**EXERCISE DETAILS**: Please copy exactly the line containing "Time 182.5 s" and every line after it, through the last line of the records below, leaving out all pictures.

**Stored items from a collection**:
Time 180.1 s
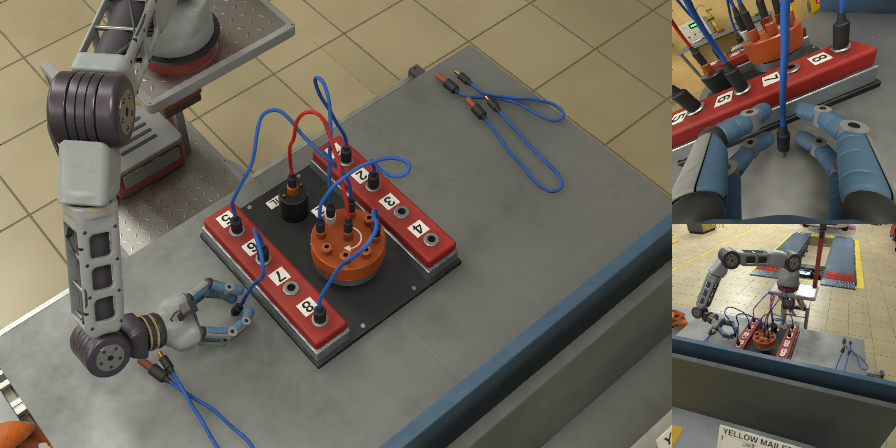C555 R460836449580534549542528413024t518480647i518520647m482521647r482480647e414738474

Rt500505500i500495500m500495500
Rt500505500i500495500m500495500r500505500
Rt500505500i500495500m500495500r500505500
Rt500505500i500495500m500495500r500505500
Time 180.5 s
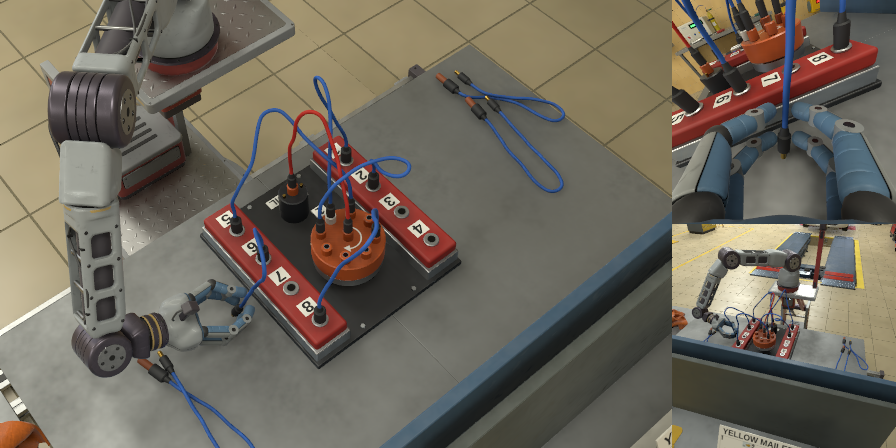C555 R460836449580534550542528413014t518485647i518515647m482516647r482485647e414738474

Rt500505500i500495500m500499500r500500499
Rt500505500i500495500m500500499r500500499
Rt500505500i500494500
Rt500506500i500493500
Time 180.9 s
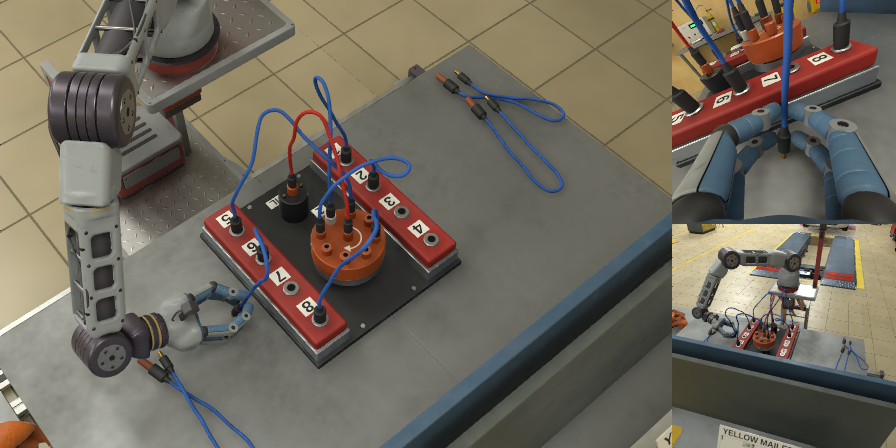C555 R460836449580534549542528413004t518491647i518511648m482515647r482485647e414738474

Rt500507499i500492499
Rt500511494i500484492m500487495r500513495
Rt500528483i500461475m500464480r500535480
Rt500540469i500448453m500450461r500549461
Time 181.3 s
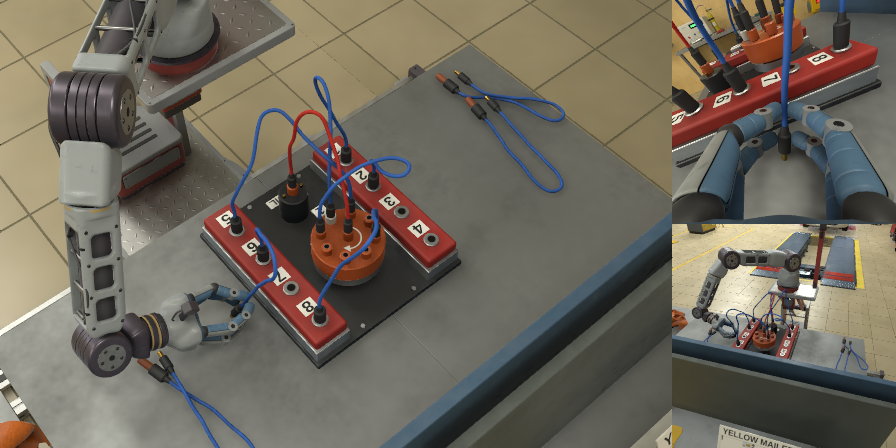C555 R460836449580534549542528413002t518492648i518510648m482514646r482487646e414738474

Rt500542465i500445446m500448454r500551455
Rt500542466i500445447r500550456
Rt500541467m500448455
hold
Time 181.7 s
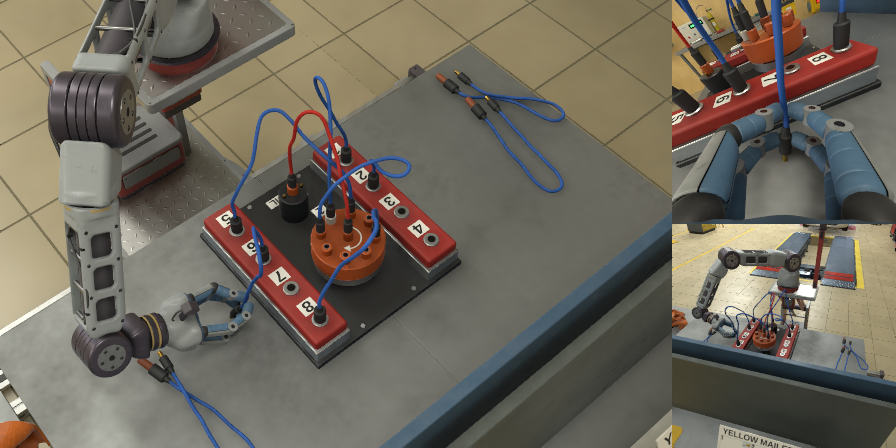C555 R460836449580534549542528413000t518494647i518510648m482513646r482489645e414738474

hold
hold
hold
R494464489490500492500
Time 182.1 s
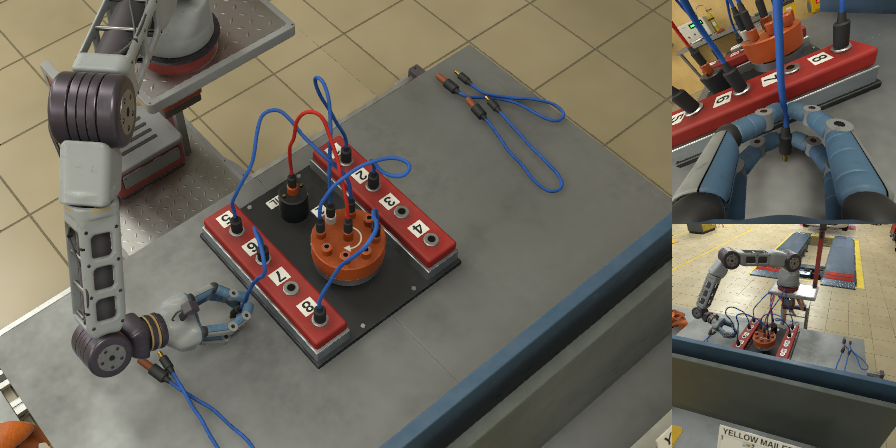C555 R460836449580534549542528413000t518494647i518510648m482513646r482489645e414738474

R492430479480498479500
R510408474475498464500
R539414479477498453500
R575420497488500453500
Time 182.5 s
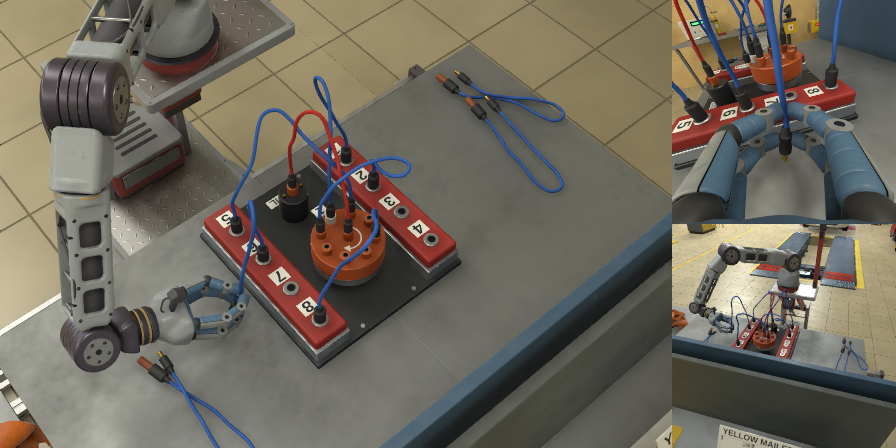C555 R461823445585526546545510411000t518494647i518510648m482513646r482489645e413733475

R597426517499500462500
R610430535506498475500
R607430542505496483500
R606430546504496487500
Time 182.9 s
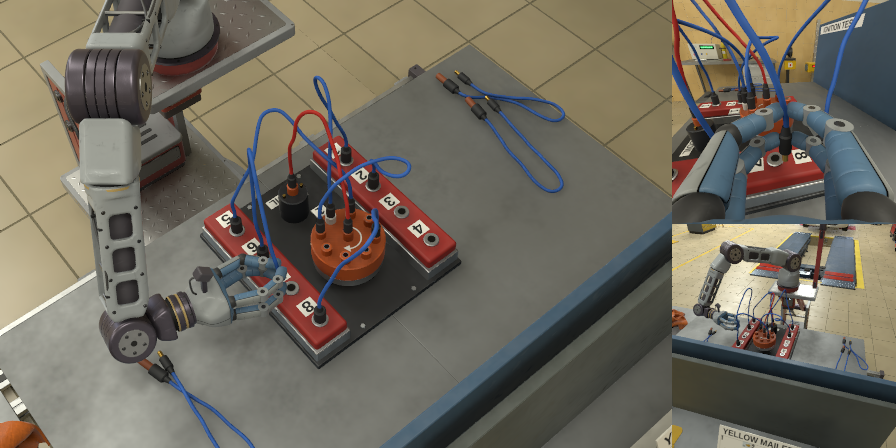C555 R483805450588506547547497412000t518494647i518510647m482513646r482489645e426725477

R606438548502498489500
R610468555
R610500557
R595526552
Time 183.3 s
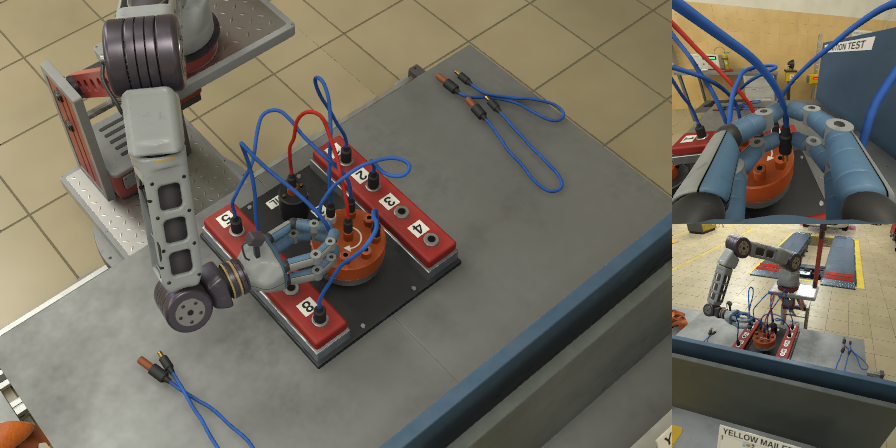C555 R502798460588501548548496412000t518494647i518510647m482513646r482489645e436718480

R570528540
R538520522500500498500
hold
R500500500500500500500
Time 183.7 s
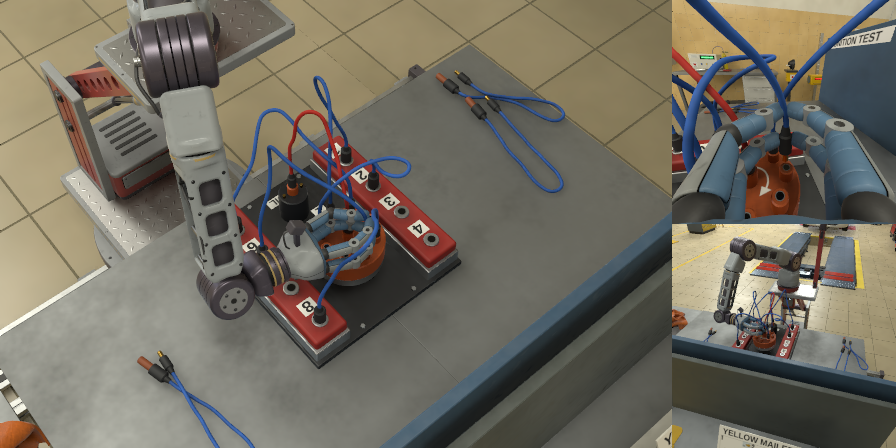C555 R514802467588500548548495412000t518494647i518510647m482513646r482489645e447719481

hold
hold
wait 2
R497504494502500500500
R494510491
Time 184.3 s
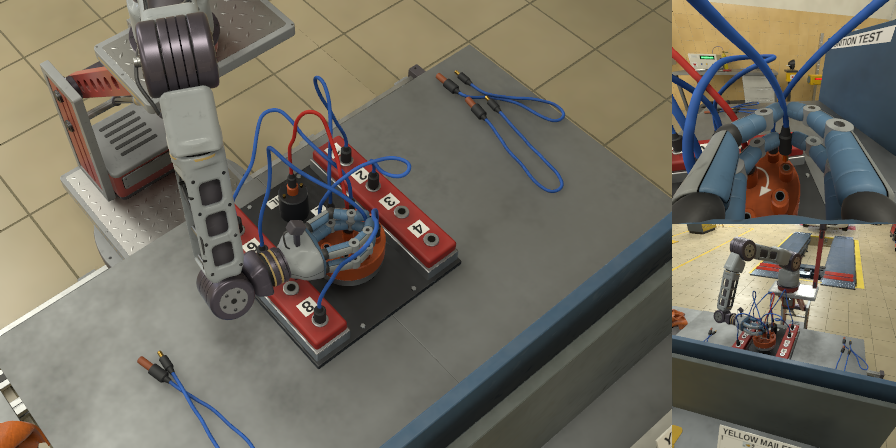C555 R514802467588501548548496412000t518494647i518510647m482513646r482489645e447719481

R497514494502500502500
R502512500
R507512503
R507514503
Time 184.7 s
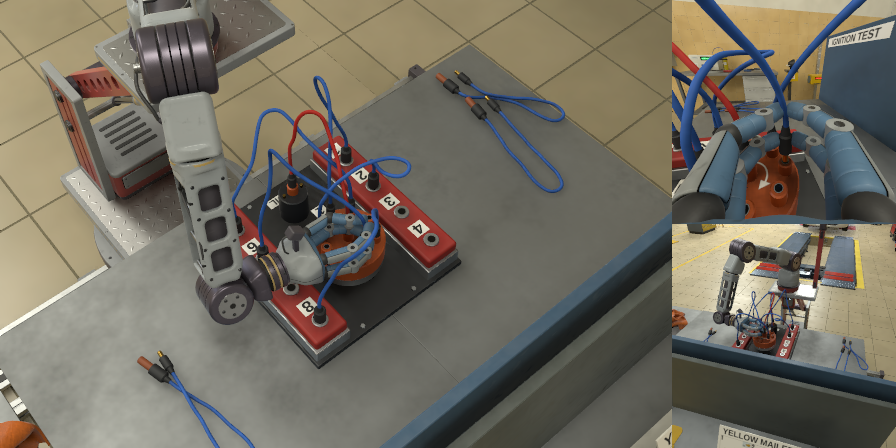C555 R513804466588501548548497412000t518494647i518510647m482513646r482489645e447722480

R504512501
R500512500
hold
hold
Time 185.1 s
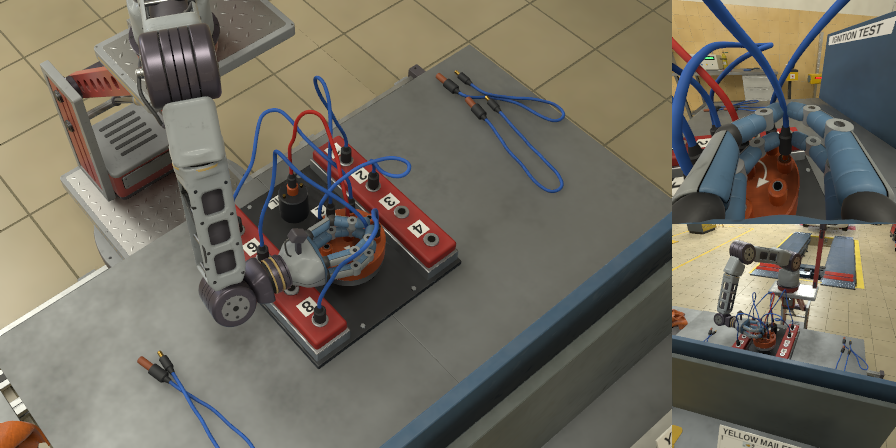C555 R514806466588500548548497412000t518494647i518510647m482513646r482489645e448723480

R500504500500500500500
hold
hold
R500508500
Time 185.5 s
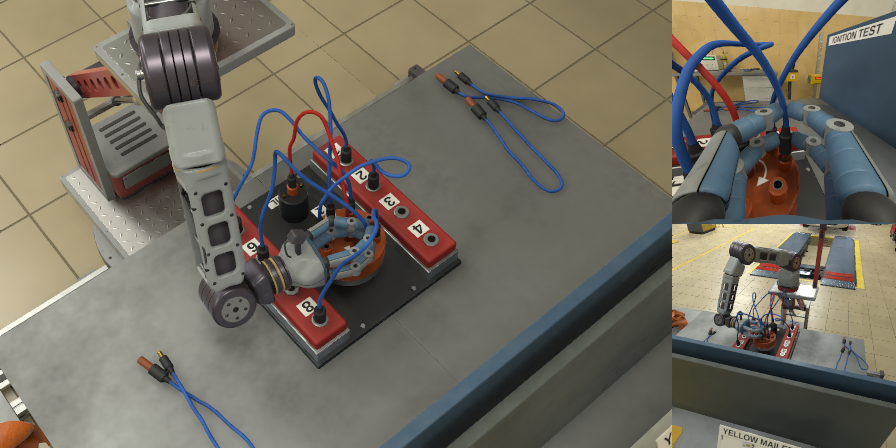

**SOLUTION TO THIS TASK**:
Time 182.5 s
C555 R461823445585526546545510411000t518494647i518510648m482513646r482489645e413733475

R597426517499500462500
R610430535506498475500
R607430542505496483500
R606430546504496487500
Time 182.9 s
C555 R483805450588506547547497412000t518494647i518510647m482513646r482489645e426725477

R606438548502498489500
R610468555
R610500557
R595526552
Time 183.3 s
C555 R502798460588501548548496412000t518494647i518510647m482513646r482489645e436718480

R570528540
R538520522500500498500
hold
R500500500500500500500
Time 183.7 s
C555 R514802467588500548548495412000t518494647i518510647m482513646r482489645e447719481

hold
hold
wait 2
R497504494502500500500
R494510491
Time 184.3 s
C555 R514802467588501548548496412000t518494647i518510647m482513646r482489645e447719481

R497514494502500502500
R502512500
R507512503
R507514503
Time 184.7 s
C555 R513804466588501548548497412000t518494647i518510647m482513646r482489645e447722480

R504512501
R500512500
hold
hold
Time 185.1 s
C555 R514806466588500548548497412000t518494647i518510647m482513646r482489645e448723480

R500504500500500500500
hold
hold
R500508500
Time 185.5 s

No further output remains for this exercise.